Namun ketika melakukan penelitian lapangan di Amazon Peru, para peneliti melihat belalang melepaskan jet urine yang melanggar aturan ukuran.
Dr. Challita, yang turut menulis studi baru ini dan sekarang menjadi peneliti pascadoktoral di Harvard, mempelajari kebiasaan pembuangan kandung kemih dari sebanyak serangga yang bisa dia temukan, baik dalam kehidupan nyata maupun dari video YouTube, dan melakukan beberapa perhitungan.
Karena adanya gaya tegangan permukaan, mendorong cairan keluar dari tabung menjadi semakin sulit ketika tabung semakin kecil. Belalang memiliki ukuran sekitar empat hingga delapan kali lebih besar dari sharpshooters, sehingga saluran mereka tidak terkena batasan yang sama. Namun mereka masih harus menggunakan energi untuk mengatasi gaya-gaya itu.
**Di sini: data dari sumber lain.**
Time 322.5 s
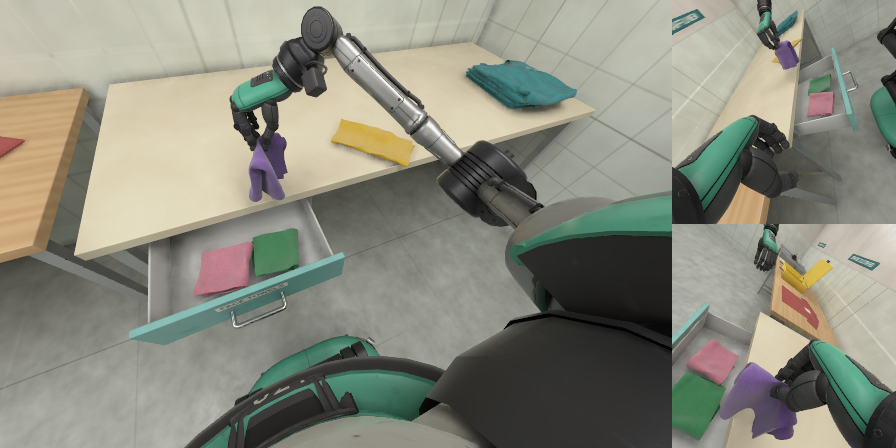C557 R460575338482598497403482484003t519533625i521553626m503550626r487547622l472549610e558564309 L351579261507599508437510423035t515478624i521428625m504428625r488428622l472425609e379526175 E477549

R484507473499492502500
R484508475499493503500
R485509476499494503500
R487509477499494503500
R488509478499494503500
Belalang memegang rekor untuk aliran jet yang paling kuat relatif terhadap ukuran mereka, meskipun kupu-kupu dan lebah juga bisa membuat jet. Namun nyamuk, kutu daun, dan lalat harus puas dengan menetes.
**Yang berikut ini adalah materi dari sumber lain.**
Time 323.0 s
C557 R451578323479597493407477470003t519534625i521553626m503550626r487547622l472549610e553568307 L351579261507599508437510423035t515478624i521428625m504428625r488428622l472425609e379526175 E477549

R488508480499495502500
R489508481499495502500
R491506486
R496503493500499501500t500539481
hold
Dr. Challita dan Dr. Bhamla menyesuaikan dua ukuran untuk memetakan prestasi urin 15 hewan dengan ukuran yang berbeda. Ukuran ini melacak peran tegangan permukaan, gravitasi, dan inersia dalam bagaimana cairan dikeluarkan dari tabung seperti uretra. Untuk spesies yang lebih besar, termasuk manusia, gravitasi dan inersia sangat penting dalam seberapa cepat tubuh dapat mendorong keluar urine, dan dapat dengan mudah melawan gaya tegangan permukaan.
“Tetapi pada skala kecil, gravitasi tidak terlalu penting,” jelas Dr. Challita. “Di sinilah biologi masuk.” Gaya tegangan permukaan mengambil alih, yang membuat pembuangan urin jet menjadi proses yang lebih mahal dalam hal energi, meskipun belalang cukup besar untuk membiarkan inersia membantu. Tubuh mereka bisa menanggung biaya pembuangan urin yang energik, duga para peneliti, dan evolusi telah menganggap bahwa pengeluaran energi ini layak dilakukan.
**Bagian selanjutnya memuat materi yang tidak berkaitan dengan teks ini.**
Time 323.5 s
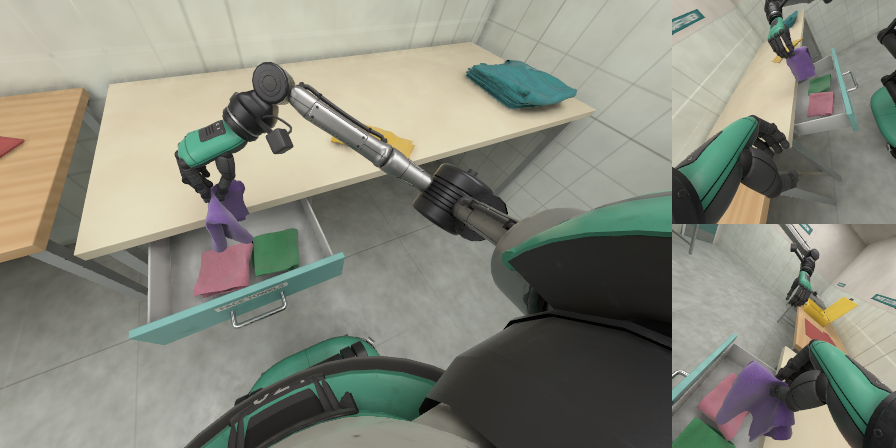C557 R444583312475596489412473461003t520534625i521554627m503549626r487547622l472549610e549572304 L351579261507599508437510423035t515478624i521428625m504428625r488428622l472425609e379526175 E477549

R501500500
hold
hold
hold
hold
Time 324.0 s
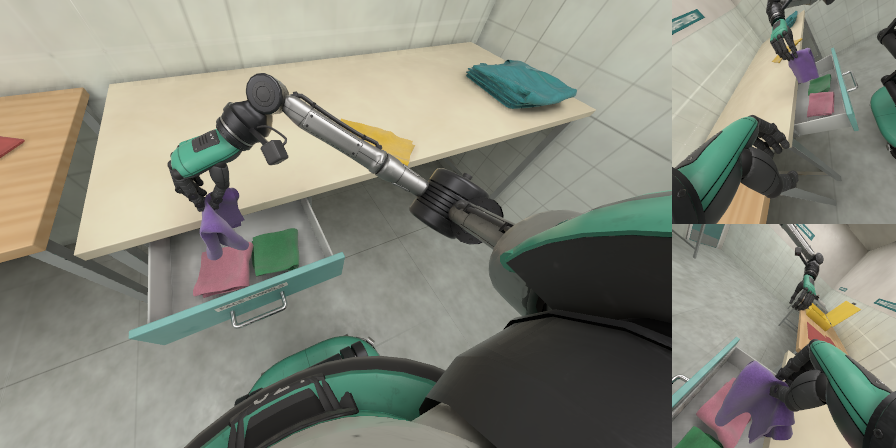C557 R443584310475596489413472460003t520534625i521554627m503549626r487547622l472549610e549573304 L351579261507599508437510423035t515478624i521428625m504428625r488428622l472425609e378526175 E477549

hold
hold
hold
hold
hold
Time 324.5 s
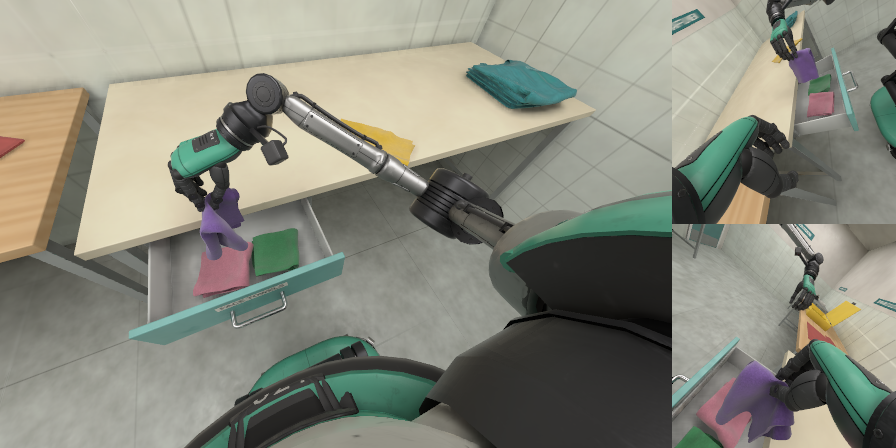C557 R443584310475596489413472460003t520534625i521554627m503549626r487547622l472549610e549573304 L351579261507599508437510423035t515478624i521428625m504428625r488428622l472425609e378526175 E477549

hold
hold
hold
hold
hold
“Pembuangan urin belalang berada di wilayah yang sangat unik dalam dinamika fluida, di mana baik inersia maupun gaya kapiler memainkan peran yang signifikan secara bersamaan atas gravitasi,” kata Sunghwan Jung, seorang insinyur biologi dan lingkungan di Cornell, yang tidak terlibat dalam penelitian ini.
Dr. Bhamla mengatakan masih cukup banyak ruang untuk penelitian lebih lanjut dalam hal ekskresi pembuangan atau pembilasan. Memahami dinamika fluida yang terlibat akan memungkinkan para peneliti untuk memeriksa lebih dekat mengapa suatu hewan menggunakan satu solusi daripada yang lain.
“Saya pikir ini sangat menarik,” katanya. “Membuat Elio dan saya senang bisa mengungkapkan ini.”